Speaking on the eve of Britain triggering Article 50, retired senior diplomat and Old Elizabethan Sir Leslie Fielding has warned that Britain lacks the expertise necessary to conduct the detailed Brexit trade negotiations that are about to start.
Interviewed by BBC Radio Four’s flagship Today programme, Old Elizabethan Sir Leslie (OE 1943-1951) not only reminisced about his experiences in 1973 when he was one of the first British diplomats to be sent to Brussels as Britain joined the European Community, but also spoke of his feelings and fears now that Britain is leaving.
“To a degree I feel terribly upset – it gives me a deep sadness, not only because of the effect on the unity of the UK and on Brits generally, but also because I think it could be in part such a shock to the EU that might result in something much bigger, more dangerous happening.”
Sir Leslie said the negotiations will be “hellishly complex”. Prior to going to Brussels, he had been involved in international negotiations, but not trade negotiations. “I found I was joining a team there who were absolute aces… it was jumping in the deep end and I found it tricky.
“It’s commonly said that we don’t really have many people in Whitehall now who these days know very much about these things, because it’s all been done by the Commission. It’s tricky and it’s a particular brand of knowledge which you don’t find easily on call.”
He said his friend, Pascal Lamy, former European Commissioner for Trade and former Director-General of the World Trade Organisation, had warned him that the negotiations could take five to 12 years.
Sir Leslie graduated from Emmanuel College, Cambridge, with a First in History; he studied Persian at the School of Oriental and African Studies in London and was a Visiting Fellow at St Antony’s College, Oxford. Following his graduation in 1956, Sir Leslie was placed second in the open competition for the Foreign (now Diplomatic) Service. His career as a diplomat later took him to Tehran, Singapore, Cambodia, Paris, Brussels and Japan.
He joined the External Relations Directorate-General of the European Commission in 1973 as the Director with special responsibility for Europe's relations with the US and the Commonwealth. He subsequently became EC Ambassador in Tokyo for five years, returning to Brussels as Director-General of External Relations from 1982 to 1987. He was knighted in 1988.
Asked about his first day in Brussels in 1973, he told the Today programme: “I remember it vividly; I remember turning up and finding I had an office but without any telephone or blotting paper, and it was a struggle to get oneself organised. But that was understandable – after all, I was a newcomer, a dreaded Englishman, thought to be unable to speak any other language than English.”

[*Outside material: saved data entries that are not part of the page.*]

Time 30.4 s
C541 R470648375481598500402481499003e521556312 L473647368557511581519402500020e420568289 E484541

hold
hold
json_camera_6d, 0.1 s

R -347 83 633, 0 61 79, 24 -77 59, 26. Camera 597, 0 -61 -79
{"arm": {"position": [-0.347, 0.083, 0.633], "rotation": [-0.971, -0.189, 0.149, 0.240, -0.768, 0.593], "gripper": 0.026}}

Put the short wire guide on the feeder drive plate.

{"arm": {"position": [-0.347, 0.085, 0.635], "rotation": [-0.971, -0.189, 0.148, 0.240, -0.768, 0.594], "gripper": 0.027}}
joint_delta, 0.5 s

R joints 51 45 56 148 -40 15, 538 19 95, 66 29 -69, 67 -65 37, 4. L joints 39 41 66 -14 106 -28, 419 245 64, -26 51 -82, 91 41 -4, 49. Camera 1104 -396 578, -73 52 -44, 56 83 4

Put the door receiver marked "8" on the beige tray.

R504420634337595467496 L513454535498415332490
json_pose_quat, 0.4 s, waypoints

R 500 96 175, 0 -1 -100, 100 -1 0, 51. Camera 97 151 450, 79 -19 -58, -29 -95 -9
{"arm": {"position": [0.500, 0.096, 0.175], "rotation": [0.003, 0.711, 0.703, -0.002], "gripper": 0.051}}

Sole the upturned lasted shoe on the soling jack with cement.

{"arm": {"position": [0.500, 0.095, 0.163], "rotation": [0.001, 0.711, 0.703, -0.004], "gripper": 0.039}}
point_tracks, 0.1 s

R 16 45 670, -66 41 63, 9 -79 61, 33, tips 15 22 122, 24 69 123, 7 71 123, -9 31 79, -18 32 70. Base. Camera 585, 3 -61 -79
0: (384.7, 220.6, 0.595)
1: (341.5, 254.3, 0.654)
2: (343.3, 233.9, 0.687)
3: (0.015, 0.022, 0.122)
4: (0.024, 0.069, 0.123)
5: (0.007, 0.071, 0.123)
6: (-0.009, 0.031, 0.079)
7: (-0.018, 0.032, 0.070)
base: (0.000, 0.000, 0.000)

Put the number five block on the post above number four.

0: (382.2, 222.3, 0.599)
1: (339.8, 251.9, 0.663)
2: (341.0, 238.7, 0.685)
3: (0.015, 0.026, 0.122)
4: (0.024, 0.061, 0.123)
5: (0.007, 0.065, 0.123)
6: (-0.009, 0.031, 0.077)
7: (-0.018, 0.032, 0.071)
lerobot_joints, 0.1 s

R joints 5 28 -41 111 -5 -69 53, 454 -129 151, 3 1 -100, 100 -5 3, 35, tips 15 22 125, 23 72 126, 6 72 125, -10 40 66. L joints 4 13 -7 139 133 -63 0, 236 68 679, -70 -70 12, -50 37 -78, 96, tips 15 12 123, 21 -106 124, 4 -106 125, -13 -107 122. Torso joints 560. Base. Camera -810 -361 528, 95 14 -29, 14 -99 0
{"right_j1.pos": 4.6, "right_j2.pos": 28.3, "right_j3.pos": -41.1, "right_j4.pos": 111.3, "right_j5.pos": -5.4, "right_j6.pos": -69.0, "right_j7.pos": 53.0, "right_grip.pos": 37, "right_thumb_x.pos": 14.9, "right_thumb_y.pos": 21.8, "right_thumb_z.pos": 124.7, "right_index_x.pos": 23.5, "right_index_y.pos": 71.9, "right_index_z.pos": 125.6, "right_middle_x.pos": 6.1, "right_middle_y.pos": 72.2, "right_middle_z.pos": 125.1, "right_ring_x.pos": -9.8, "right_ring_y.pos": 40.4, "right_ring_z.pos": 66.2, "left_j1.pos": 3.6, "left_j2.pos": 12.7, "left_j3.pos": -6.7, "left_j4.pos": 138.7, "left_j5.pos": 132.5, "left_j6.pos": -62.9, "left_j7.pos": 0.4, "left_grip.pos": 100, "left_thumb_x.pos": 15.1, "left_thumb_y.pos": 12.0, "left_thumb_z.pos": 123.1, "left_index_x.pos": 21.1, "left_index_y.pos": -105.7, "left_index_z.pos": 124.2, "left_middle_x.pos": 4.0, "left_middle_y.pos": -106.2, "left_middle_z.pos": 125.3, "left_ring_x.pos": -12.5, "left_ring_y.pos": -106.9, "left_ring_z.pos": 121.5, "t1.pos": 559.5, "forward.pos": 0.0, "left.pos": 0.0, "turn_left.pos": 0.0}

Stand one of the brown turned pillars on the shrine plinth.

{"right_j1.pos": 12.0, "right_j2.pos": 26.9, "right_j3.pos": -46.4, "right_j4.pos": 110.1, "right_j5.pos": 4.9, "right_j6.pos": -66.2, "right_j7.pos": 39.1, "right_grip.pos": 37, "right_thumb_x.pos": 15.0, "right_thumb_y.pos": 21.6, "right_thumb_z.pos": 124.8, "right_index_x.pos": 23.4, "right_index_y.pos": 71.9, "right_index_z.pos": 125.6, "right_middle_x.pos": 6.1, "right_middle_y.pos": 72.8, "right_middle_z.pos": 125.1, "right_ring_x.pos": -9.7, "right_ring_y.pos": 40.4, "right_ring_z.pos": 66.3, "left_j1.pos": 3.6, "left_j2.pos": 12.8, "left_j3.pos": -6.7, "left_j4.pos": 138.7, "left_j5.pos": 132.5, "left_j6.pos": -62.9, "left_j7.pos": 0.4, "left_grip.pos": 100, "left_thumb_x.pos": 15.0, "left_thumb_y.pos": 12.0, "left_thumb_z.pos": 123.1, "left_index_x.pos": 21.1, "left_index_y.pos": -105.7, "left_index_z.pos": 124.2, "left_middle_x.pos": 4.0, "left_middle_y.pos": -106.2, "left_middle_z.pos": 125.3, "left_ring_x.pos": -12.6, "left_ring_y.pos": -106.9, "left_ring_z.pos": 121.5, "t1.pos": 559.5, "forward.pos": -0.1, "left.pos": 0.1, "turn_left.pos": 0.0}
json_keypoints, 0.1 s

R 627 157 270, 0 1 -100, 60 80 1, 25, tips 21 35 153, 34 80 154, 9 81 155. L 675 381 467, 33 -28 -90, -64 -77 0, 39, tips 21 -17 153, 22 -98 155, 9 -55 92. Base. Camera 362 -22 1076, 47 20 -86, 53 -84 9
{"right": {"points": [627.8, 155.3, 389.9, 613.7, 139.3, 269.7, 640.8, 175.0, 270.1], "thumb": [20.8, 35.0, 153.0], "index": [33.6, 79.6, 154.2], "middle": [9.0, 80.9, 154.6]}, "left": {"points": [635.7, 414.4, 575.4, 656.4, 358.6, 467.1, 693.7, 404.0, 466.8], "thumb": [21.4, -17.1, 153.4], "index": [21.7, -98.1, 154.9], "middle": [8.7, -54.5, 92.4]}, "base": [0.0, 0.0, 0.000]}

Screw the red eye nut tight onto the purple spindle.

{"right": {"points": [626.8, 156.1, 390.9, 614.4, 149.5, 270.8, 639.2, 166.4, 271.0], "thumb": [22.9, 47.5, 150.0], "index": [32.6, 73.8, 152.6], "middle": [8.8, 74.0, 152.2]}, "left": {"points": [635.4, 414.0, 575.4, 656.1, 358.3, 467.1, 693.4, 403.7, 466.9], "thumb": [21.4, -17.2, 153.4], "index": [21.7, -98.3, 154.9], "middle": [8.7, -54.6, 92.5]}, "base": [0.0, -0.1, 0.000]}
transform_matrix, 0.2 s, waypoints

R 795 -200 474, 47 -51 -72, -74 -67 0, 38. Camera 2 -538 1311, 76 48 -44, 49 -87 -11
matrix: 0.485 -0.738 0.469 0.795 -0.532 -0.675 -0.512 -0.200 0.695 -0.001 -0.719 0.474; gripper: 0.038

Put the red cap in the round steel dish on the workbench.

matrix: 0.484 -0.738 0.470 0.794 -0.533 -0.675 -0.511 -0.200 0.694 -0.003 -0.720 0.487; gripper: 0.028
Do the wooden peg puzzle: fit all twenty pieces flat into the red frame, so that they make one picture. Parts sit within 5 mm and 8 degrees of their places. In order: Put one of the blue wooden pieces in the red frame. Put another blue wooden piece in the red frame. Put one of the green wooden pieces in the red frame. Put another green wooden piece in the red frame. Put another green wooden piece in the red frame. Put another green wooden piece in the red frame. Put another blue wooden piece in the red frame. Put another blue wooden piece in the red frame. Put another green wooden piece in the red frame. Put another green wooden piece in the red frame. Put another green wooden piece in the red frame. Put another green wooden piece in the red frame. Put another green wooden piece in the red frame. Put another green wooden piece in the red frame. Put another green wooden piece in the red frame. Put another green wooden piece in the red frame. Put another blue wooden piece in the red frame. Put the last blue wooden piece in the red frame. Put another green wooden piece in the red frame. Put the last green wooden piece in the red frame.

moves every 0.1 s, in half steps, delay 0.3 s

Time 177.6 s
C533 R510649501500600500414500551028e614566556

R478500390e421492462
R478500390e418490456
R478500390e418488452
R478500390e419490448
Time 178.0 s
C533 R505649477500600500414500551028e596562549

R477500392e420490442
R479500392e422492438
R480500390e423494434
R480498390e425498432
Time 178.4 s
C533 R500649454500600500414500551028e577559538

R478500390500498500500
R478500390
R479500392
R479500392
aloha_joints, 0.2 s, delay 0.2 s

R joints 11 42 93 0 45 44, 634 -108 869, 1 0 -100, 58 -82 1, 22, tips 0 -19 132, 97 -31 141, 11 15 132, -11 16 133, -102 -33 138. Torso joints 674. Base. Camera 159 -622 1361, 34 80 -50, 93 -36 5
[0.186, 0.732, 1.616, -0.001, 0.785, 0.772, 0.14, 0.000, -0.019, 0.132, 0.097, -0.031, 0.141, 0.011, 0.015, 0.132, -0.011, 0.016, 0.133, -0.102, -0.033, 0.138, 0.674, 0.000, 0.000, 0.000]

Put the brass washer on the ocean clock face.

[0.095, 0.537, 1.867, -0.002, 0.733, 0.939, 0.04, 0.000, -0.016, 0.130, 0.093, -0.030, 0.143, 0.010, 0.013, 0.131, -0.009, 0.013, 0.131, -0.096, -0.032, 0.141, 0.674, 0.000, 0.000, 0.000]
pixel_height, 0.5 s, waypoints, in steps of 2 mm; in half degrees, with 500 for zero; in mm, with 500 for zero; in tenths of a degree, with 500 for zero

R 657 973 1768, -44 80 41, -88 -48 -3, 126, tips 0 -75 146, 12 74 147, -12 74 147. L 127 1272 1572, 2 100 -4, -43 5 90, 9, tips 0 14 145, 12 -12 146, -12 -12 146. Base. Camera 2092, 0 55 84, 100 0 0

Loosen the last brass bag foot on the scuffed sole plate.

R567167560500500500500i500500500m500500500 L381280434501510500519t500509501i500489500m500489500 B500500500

In fact, Sir Leslie was fluent in French and had gone to Brussels with clear instructions to use it. “I was told by [Prime Minister] Ted Heath to speak French all the time: he didn’t want any linguistic chauvinism. Ted, of course, didn’t speak a word of any language other than English.
“I spoke French all the time and it was ok – the problem was it was 24 hours a day…The French language demands facial exertions different from those required when one mutters away in English with a clipped manner…my throat, cheeks and lips began to rebel after 8-10 hours of that!
A career diplomat, he brought with him many years of experience of international relations. Although he felt the EC was in some senses a “well-oiled machine”, he added: “I thought on the whole that our methods were better than theirs…As a Brit, I had better man-management skills than most of them.”
He was particularly struck by the fact that they could not communicate confidentially with the EC’s external offices around the world: the only cipher machine was left unused because nobody knew how to use it and there was no diplomatic bag service; instead, communications had to be sent by the ordinary post. “Things like that were, for a Foreign Office man, rather strange.”
During his time in Brussels, he was treated “cordially, but with a certain reserve”, he recalled. “They wondered whether I was perfidious Albion and one of Mrs Thatcher’s spies.”
“Looking back, I would say it was absolutely worthwhile,” he added.
After retiring from the diplomatic service he returned to England, where he was Vice-Chancellor of the University of Sussex from 1987 to 92. He has been a Lay Reader in the Church of England for more than 30 years. In recent years he has been busy writing and publishing – mostly on international relations, but has also produced a novel and a screenplay. Sir Leslie is married to the eminent mediaeval historian Sally Harvey and they have two children, Emma and Leo.